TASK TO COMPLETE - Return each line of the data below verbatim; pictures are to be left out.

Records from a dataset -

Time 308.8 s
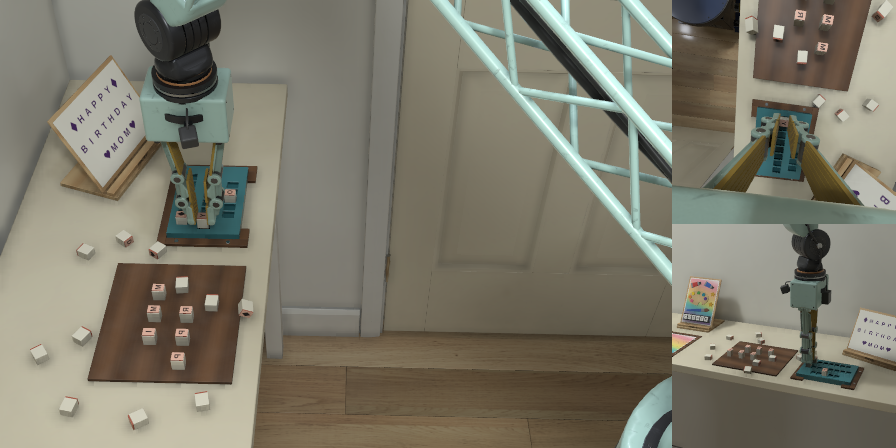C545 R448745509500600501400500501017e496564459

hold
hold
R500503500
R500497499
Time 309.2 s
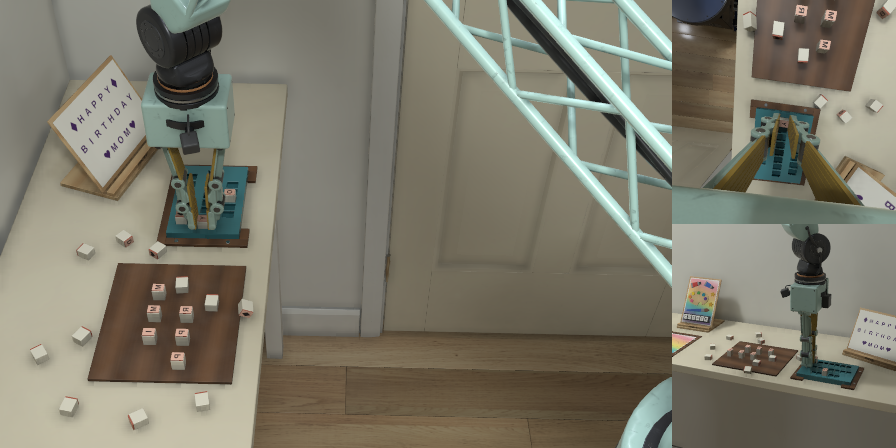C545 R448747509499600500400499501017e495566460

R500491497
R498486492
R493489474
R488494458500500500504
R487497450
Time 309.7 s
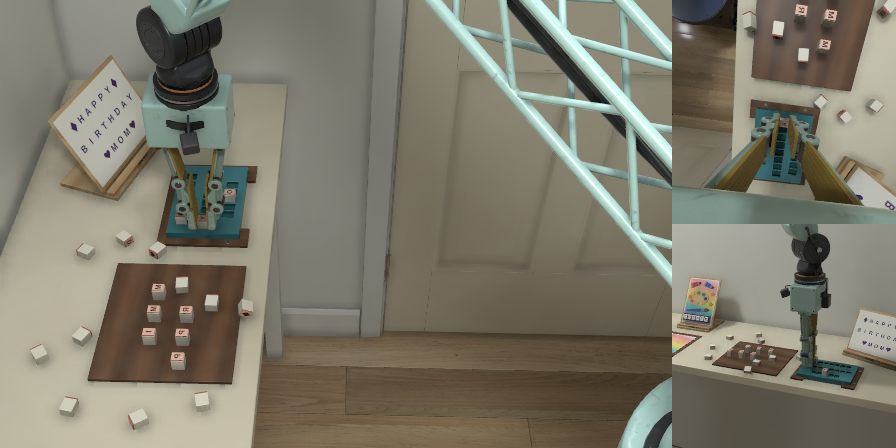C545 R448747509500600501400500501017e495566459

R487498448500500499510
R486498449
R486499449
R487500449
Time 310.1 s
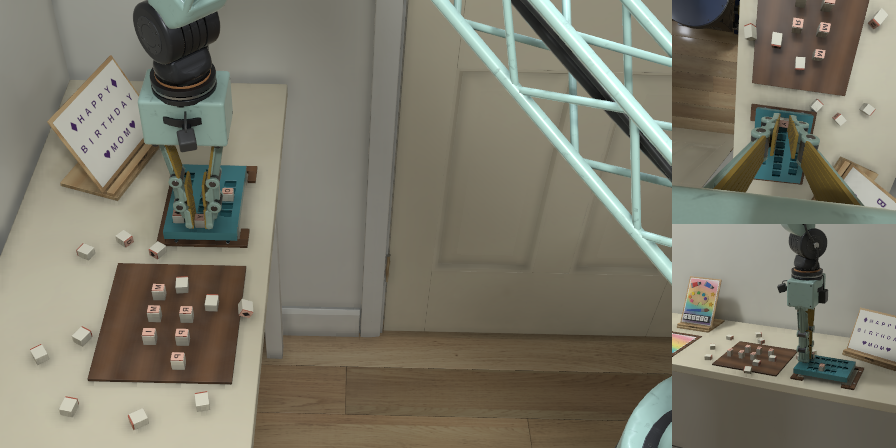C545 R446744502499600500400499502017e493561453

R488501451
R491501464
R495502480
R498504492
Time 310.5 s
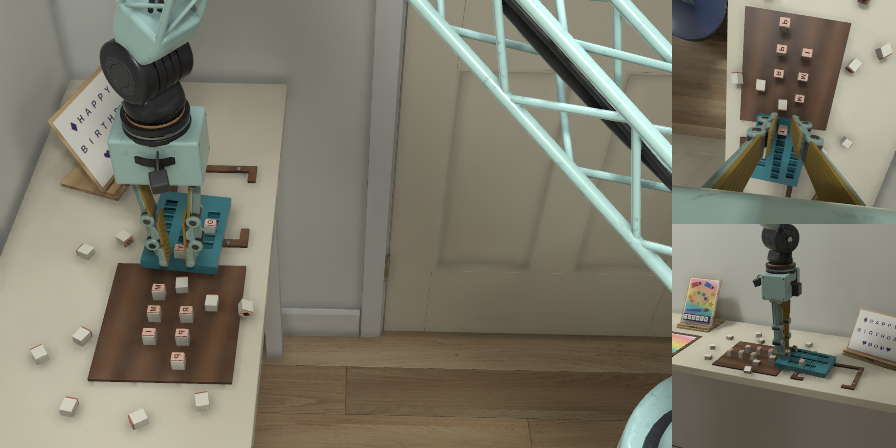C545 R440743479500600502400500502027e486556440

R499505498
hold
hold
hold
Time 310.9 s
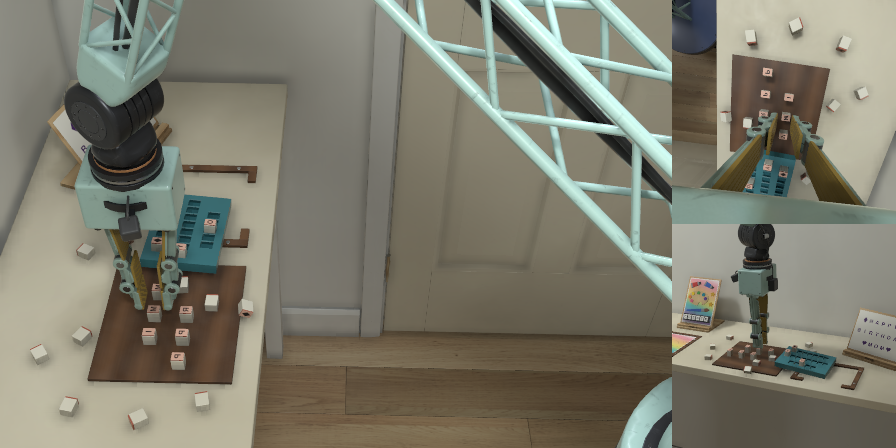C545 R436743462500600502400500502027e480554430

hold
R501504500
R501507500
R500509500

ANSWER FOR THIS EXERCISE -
Time 308.8 s
C545 R448745509500600501400500501017e496564459

hold
hold
R500503500
R500497499
Time 309.2 s
C545 R448747509499600500400499501017e495566460

R500491497
R498486492
R493489474
R488494458500500500504
R487497450
Time 309.7 s
C545 R448747509500600501400500501017e495566459

R487498448500500499510
R486498449
R486499449
R487500449
Time 310.1 s
C545 R446744502499600500400499502017e493561453

R488501451
R491501464
R495502480
R498504492
Time 310.5 s
C545 R440743479500600502400500502027e486556440

R499505498
hold
hold
hold
Time 310.9 s
C545 R436743462500600502400500502027e480554430

hold
R501504500
R501507500
R500509500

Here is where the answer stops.